Krizin uzaması ve derinleşmesinin hiç şüphesiz önemli sebeplerinden biri ABD'li kamu yöneticilerinin kifayetsizliği oldu. Mutlaka ki, Bush idaresi altında ehil bir yönetici aramak biraz fazla iyimser bir bakış açısı olurdu. Hadi Bernanke'nin krizi göremeyerek iş başına geldiği ilk dönemde faizleri artırmaya devam etmesini bir kenara bırakalım. Ancak, Goldman Sachs'in eski tepe yöneticisi ve ABD Hazine Bakanı Paulson'un hata üstüne hata yapması affedilebilir gibi değil doğrusu. Paulson'un hataları arasında Bear Stearns'ü batırmasının hemen akabinde diğer yatırım bankalarına yardım yapmak, söz konusu bankanın hâlâ içinde ne olduğu bilinmeyen 29 milyar dolarlık portföyünü devralarak şeffaflıktan uzaklaşma sinyalleri vermek, Lehman bankasını batırarak eşzamanlı olarak yatırım fonları ve finansman bonosu piyasalarını, ve hedge fonları ve menkul değer aracılığını da darboğaza sürüklemek, 700 milyar dolarlık toksik varlık satın alma programı TARP'ı doğru dürüst bir yapı tasarlamadan Meclisten geçirmek, sonrasında TARP'ın kullanım amacını tamamen değiştirerek finans kuruluşlarının zayıflayan sermayelerine iştirak için kullanmaya niyetlenmek sayılabilir. Paulson kendisini "piyasa şartları değiştiği için ben de planları değiştirmek zorunda kalıyorum" şeklinde savunuyor. Ancak, bu yaklaşım köklü, radikal ve iddialı bir program kurgulayarak piyasanın önüne geçmesini ve olayların gidişatına yön vermesini de engelliyor. Kısacası kendisi piyasanın esiri oldu.

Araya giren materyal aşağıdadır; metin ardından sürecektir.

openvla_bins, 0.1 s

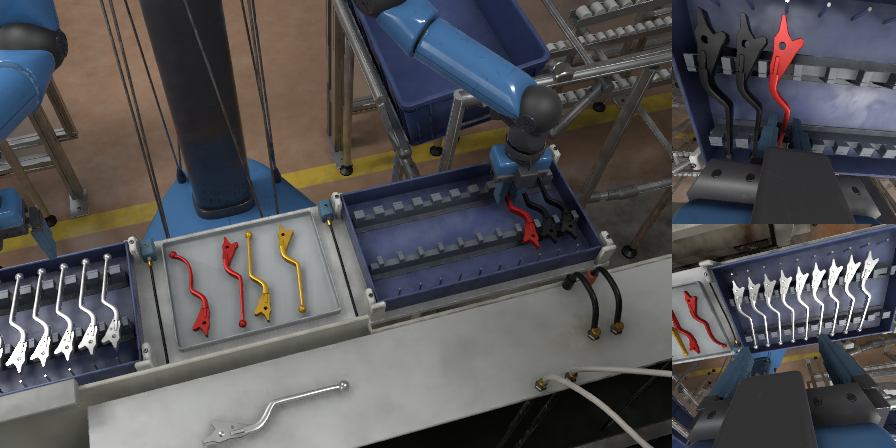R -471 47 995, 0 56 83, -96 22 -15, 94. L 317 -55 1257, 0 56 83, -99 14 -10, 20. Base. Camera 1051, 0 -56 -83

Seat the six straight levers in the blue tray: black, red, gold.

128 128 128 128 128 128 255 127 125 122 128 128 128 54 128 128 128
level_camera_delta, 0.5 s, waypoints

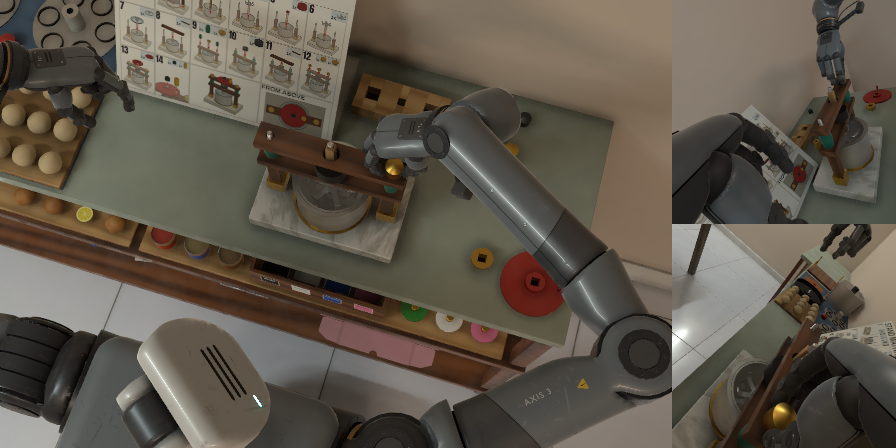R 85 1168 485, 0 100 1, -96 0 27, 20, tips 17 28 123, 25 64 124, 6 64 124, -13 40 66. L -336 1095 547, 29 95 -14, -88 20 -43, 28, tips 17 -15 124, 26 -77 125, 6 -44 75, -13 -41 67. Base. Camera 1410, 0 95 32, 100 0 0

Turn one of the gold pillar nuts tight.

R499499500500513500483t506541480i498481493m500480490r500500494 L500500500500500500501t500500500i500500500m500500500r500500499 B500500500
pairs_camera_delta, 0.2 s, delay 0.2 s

Reel sektördeki daralma ile birlikte dünyada ciddi bir res-deflasyon (daralma ile birlikte fiyat genel seviyesinin gerilemesi) riski de belirdi. Deflasyon, enflasyon kadar, hatta belki de ondan fazla çekinilmesi gereken bir olgu. Deflasyonist bir ortamda faizleri ne kadar düşürürseniz düşürün, gene de reel bazda yüksek kalmaya devam ediyorlar ve ister istemez tüketicileri harcamamaya teşvik eden bir durum oluşuyor. Japonya'nın 15 senedir yaşadıkları buna benzer bir durumdu. Para politikasının tamemen etkisizleştiği likidite kapanı denilen bu durumdan kurtulmak için ABD'nin maliye politikasını aşırı bir şekilde gevşetmekten ve dünyada dolara olan talebin devam etmesi için dua etmekten başka bir şansı yok doğrusu. Senelerdir ikiz açıklar denilen ve bugünkü kriz balonunu yaratan cari açık ve bütçe açığı ile yaşayan ABD'nin ne kadar yanlış gibi gözükse de, bugün için bu iktisadi yapıyı sürdürmeye devam etmek dışında bir seçeneği de yok. Tek şansı da doların Dünya'nın birincil rezerv parası olarak kabul görmeye devam etmesi. Ancak, her ne kadar hâlâ Dünya ülkelerinin rezervleri ağırlıklı olarak dolarda dursa da, açıkçası bu durumun bir garantisi de yok. Son dönemde doların diğer paralar karşısında güçlenmesine bakarak bu durumun dolara olan teveccühden kaynaklandığını düşünmek ise yanlış olur. Şu anda dolar teknik sebeplerden güçlü duruyor. Orta vadede ciddi şekilde değer kaybetmesi oldukça yüksek bir olasılık.